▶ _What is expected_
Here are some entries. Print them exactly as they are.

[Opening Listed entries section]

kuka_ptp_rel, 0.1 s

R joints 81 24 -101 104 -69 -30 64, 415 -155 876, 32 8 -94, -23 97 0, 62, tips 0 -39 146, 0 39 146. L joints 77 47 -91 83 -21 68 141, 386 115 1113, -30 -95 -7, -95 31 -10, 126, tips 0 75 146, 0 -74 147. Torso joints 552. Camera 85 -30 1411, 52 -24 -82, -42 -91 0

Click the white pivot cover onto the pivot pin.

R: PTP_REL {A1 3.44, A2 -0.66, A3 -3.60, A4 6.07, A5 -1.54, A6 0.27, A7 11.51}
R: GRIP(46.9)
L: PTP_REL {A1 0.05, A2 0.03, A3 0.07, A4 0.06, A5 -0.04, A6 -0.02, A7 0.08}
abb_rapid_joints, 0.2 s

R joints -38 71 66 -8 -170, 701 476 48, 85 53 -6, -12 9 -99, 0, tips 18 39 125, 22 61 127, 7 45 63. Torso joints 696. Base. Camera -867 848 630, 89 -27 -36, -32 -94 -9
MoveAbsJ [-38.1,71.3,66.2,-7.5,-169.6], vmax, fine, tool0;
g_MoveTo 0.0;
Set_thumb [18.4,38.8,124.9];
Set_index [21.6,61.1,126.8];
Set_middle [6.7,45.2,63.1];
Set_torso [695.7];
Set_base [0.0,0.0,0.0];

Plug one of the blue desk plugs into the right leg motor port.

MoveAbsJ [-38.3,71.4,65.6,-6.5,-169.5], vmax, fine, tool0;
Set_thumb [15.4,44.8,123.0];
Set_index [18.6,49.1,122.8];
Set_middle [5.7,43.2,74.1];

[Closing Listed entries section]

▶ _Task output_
kuka_ptp_rel, 0.1 s

R joints 81 24 -101 104 -69 -30 64, 415 -155 876, 32 8 -94, -23 97 0, 62, tips 0 -39 146, 0 39 146. L joints 77 47 -91 83 -21 68 141, 386 115 1113, -30 -95 -7, -95 31 -10, 126, tips 0 75 146, 0 -74 147. Torso joints 552. Camera 85 -30 1411, 52 -24 -82, -42 -91 0

Click the white pivot cover onto the pivot pin.

R: PTP_REL {A1 3.44, A2 -0.66, A3 -3.60, A4 6.07, A5 -1.54, A6 0.27, A7 11.51}
R: GRIP(46.9)
L: PTP_REL {A1 0.05, A2 0.03, A3 0.07, A4 0.06, A5 -0.04, A6 -0.02, A7 0.08}
abb_rapid_joints, 0.2 s

R joints -38 71 66 -8 -170, 701 476 48, 85 53 -6, -12 9 -99, 0, tips 18 39 125, 22 61 127, 7 45 63. Torso joints 696. Base. Camera -867 848 630, 89 -27 -36, -32 -94 -9
MoveAbsJ [-38.1,71.3,66.2,-7.5,-169.6], vmax, fine, tool0;
g_MoveTo 0.0;
Set_thumb [18.4,38.8,124.9];
Set_index [21.6,61.1,126.8];
Set_middle [6.7,45.2,63.1];
Set_torso [695.7];
Set_base [0.0,0.0,0.0];

Plug one of the blue desk plugs into the right leg motor port.

MoveAbsJ [-38.3,71.4,65.6,-6.5,-169.5], vmax, fine, tool0;
Set_thumb [15.4,44.8,123.0];
Set_index [18.6,49.1,122.8];
Set_middle [5.7,43.2,74.1];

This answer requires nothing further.